Drake may have won the war, but Meek’s tweet changed the conversation surrounding him forever. For someone who is enamored by trophies, he’ll never be considered the greatest of all time, and that will haunt him much longer than the lyrics of “Back To Back” will haunt Meek Mill.

Meek's tweet was the resurfacing of a conversation around ghostwriters that became the fixation of rap fans. Cardi B can’t send a tweet about lyrics without her mentions being flooded with messages about not writing her own bars. Writers have existed in hip-hop, but unlike in other genres of music, they must remain a ghost, and that’s why exposure such a big impact on artists. It's not looked at as a collaborative effort, nor is there a question of what is written by the rapper and what's assisted; if a writer is involved, it's all or nothing.   

The bigger conversation about writers and the collaborative process hasn’t been able to seriously take place because it's such a taboo topic in hip-hop. Meek’s tweet created a chain reaction that continues to affect the present. 
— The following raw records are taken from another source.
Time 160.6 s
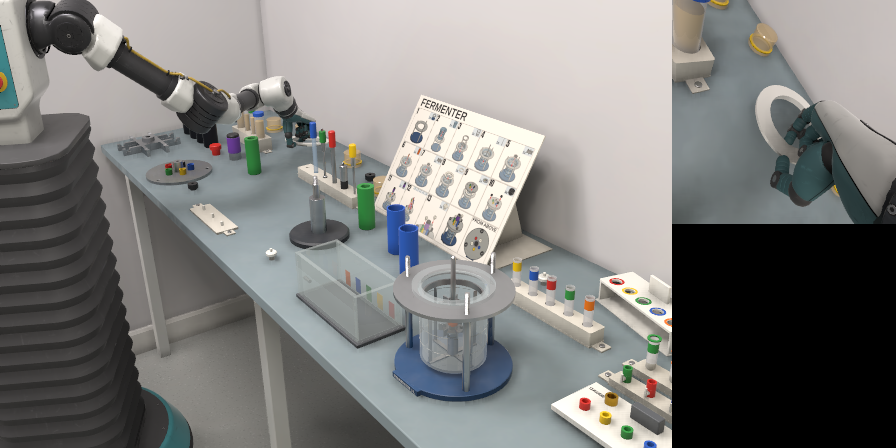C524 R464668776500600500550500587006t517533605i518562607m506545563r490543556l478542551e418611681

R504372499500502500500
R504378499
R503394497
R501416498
I wonder if he could go back, would he do it again? Or would he call Drake, hash out their differences, and shoot the video for “R.I.C.O.” that the world deserved. We will never know.  

Artist: Kanye West

Date: January 27, 2016

Kanye West tweets, 2016

To describe the rollout of The Life of Pablo as madness would only scratch the surface of that period of social media insanity. All conventional methods of releasing an album were discarded, and Twitter was the medium used to break the walls of separation between Ye and fans. 
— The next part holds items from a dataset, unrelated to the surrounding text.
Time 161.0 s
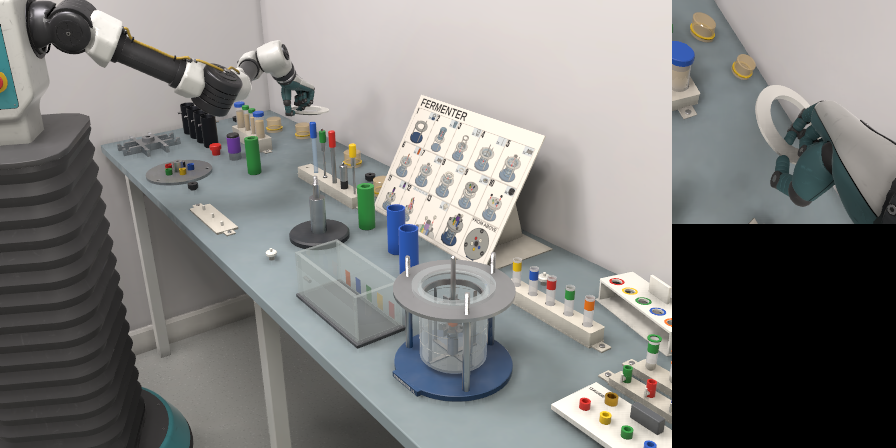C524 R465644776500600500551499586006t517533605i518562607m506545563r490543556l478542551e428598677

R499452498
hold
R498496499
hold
There are no borders or barriers with Twitter—everyone is accessible, and eyes are always watching. It was surprising to see Wiz Khalifa react negatively when Kanye announced that Swish, the original title for The Life of Pablo, would be changed to Waves. In honor of Max B, a forefather of all things wavy, Wiz’s response was critical, but not controversial.
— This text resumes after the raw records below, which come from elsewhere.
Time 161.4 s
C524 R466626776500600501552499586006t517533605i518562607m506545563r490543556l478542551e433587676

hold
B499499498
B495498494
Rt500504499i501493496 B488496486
In what has to be considered one of the most unprecedented meltdowns in Twitter history, Kanye lost it. I know we thought he overreacted on Sway when his voice reached an operatic octave, but it wasn’t until his rampage against Wiz did the most acerbic Ye show his sourest side. The stream of tweets was a raging locomotive of disrespect. He attacked Wiz’s music, threw an entire palm tree of shade at Amber Rose, decided that Wiz wouldn’t have his son if it wasn’t for him, lambasted Khalifa for disturbing his creative process, and demanded respect simply for being his elder.

In the midst of the ugly insults, Kanye commends Wiz for having “cool pants.” He even admitted to wishing he was “tall and skinny” like Wiz but that he would settle for being the greatest artist ever as a consolation. Seemed like a fair exchange to me. This was childish slander, but also hilariously absurd.

Seeing how quickly Kanye’s mind could teeter from malicious disrespect to genuine recognition of cool is the unpredictable part of his brain that the world may never understand. He’s a complicated man, easily in the running for most complex minds to enter into hip-hop and ascend to the top of pop stardom. I wouldn’t call Ye a trainwreck, even though he has his days; I’ll say he’s more like a daredevil, and his every stunt, no matter how big or small, is hard to look away from.   

Artist: Chance The Rapper

Date: July 13, 2017

The future of SoundCloud has felt uncertain for years. Every six months a new report details rising debt and anticipates their impending downfall similar to how the Mayan calendar was the source of predictions that the world would end in 2012. Much like Earth, SoundCloud has continued to survive after each doomsday declaration.

Last year, when the end appeared to be near, Chance The Savior swooped in and told Alexander Ljung, the founder of SoundCloud, to hold his beer. With just one tweet, the funeral for SoundCloud became a celebration. There were still a few pending questions, though: Could Chance save SoundCloud? How would it be done? 

SoundCloud was a huge platform for independent artists and played a part in assisting his rise; I’m certain Soulja Boy would’ve saved Tom and MySpace if he could. Chance being the reason SoundCloud is still up and streaming is a pipe dream, but his allegiance and promise mean he will forever be tied to their success or slow submergence into the abyss.